What makes distribution regression especially attractive is that since we can apply it by repeated application of simple regression models, it is easy to customize for specific quantities of interest or identification assumptions.
For example, we could define 4 distinct quantities of interest using marginaleffects function:
# Average predictions for Weekend=TRUE and Weekend=FALSE
# Covariates held at their subgroup-specific observed values
FUN_pred_observed <- function(x) avg_predictions(x, by = "Weekend")
# Average predictions for Weekend=TRUE and Weekend=FALSE
# Covariates held at counterfactual values, identical in both subgroups
FUN_pred_counterfactual <- function(x) avg_predictions(x, variables = "Weekend", by = "Weekend")
# Average predictions for Weekend=TRUE and Weekend=FALSE
# Covariates held at Year=2010 and NumberofLocations=30
FUN_pred_fixed <- function(x) avg_predictions(x,
by = "Weekend",
newdata = datagrid(Weekend = c(TRUE, FALSE), NumberofLocations = 30, Year = 2010))

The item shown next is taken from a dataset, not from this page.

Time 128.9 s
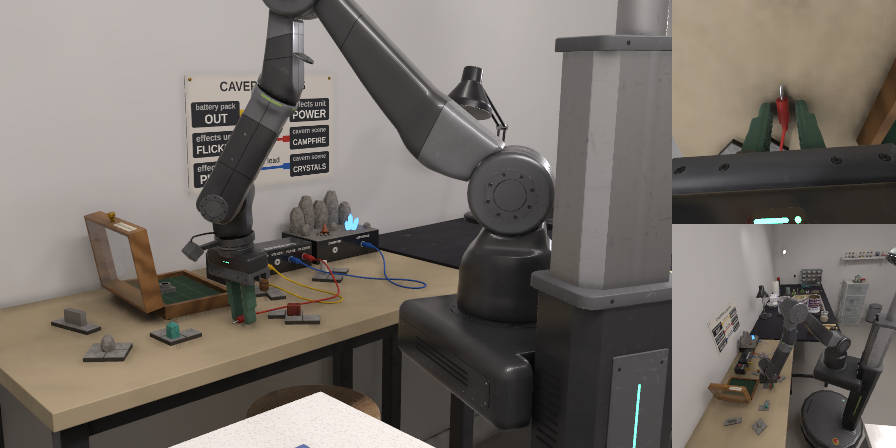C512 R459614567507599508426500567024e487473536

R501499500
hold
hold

# Average contrast between Weekend=TRUE and Weekend=FALSE
FUN_comp <- function(x) avg_comparisons(x, variables = "Weekend")Now we can apply these functions to a series of regression models with quantiles of inspection_score and plot the results:
distreg <- function(FUN) {
out <- NULL
for (qtile in 1:9 / 10) {
# find quantile value
threshold <- quantile(dat$inspection_score, prob = qtile, na.rm = TRUE)

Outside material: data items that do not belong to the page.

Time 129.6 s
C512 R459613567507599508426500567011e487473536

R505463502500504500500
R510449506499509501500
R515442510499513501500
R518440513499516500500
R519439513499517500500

# model with binary dependent variable
f <- inspection_score < threshold ~ Weekend * (Year + NumberofLocations)
model <- glm(f, data = dat, family = binomial)
# quantity of interest
tmp <- FUN(model)
# save quantile for plotting
tmp$quantiles <- qtile
out <- rbind(out, tmp)
}
if (!"Weekend" %in% colnames(out)) out[["Weekend"]] <- "Difference"
ggplot(out, aes(x = quantiles, y = estimate, ymin = conf.low, ymax = conf.high, fill = Weekend)) +
geom_ribbon(alpha = .3) +
geom_line()
}distreg(FUN_pred_observed)
The curves above can be interpreted as CDFs. They suggest that when we hold covariates at subgroup-specific observed values, the probability of obtaining higher scores are greater on a weekend than on a weekday. This observation holds at all nearly all quantiles of the outcome variable, except at the very top of the evaluation scale, where the day of inspection does not appear to make a difference.
Note that the CDFs do vary quite a bit depending on the quantity of interest:
distreg(FUN_pred_counterfactual)
distreg(FUN_pred_fixed)
distreg(FUN_comp)
Going further
Chernozhukov, Fernández-Val, and Melly (2013) discuss inference for distribution regression, describe a bootstrap strategy, and explain how to construct simultaneous confidence sets.
Chernozhukov, Fernandez-Val, and Galichon (2007) explain how one can rearrange estimates to ensure that the CDF is weakly increasing. (h/t Apoorva Lal.)